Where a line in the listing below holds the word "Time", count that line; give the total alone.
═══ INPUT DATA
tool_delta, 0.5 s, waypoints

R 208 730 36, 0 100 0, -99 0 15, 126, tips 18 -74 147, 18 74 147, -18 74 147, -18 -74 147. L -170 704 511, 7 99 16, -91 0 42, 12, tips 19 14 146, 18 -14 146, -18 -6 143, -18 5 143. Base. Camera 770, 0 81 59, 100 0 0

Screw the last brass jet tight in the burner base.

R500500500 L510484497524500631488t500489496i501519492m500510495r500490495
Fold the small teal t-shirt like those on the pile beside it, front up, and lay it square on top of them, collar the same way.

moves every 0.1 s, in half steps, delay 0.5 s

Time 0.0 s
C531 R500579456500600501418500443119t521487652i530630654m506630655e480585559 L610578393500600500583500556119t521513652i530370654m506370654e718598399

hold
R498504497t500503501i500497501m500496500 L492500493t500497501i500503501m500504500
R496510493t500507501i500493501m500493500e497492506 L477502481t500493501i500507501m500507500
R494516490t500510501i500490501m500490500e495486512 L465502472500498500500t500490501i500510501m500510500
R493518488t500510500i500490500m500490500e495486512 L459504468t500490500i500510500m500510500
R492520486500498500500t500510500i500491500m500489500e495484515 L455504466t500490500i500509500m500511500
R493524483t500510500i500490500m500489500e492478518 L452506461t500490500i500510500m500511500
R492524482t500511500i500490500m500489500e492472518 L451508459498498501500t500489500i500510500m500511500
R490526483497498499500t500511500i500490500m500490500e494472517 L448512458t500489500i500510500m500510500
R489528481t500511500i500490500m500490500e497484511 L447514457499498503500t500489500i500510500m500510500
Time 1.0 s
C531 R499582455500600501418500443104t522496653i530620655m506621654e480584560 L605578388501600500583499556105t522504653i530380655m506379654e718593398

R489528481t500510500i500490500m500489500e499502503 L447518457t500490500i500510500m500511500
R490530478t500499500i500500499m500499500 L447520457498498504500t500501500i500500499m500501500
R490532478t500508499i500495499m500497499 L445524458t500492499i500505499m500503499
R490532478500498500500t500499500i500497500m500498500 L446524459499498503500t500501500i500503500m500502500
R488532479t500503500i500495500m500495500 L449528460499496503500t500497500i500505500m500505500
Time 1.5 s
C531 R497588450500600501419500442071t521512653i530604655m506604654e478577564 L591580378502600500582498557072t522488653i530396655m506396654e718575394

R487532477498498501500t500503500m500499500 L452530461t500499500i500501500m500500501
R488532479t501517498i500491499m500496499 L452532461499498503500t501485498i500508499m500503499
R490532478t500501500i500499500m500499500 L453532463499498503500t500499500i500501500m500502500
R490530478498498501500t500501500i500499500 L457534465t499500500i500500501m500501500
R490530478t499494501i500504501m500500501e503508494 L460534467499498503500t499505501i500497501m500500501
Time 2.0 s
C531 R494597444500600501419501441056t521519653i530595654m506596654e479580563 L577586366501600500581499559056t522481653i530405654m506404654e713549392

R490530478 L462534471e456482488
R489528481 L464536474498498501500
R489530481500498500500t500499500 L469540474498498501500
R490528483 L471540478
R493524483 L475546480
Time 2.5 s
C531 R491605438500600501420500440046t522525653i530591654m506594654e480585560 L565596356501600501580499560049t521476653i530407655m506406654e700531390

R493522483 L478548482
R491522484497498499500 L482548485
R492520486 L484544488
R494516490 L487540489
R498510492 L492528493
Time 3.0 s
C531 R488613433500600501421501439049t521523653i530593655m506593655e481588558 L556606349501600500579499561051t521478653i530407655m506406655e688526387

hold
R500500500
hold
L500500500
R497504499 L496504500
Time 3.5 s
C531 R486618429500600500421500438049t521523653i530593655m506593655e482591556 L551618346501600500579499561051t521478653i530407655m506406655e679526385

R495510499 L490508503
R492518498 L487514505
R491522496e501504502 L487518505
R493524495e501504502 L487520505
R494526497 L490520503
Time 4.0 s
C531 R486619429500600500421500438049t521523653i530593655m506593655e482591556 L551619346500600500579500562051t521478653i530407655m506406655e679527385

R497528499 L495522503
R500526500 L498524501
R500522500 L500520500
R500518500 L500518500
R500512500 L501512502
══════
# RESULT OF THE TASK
8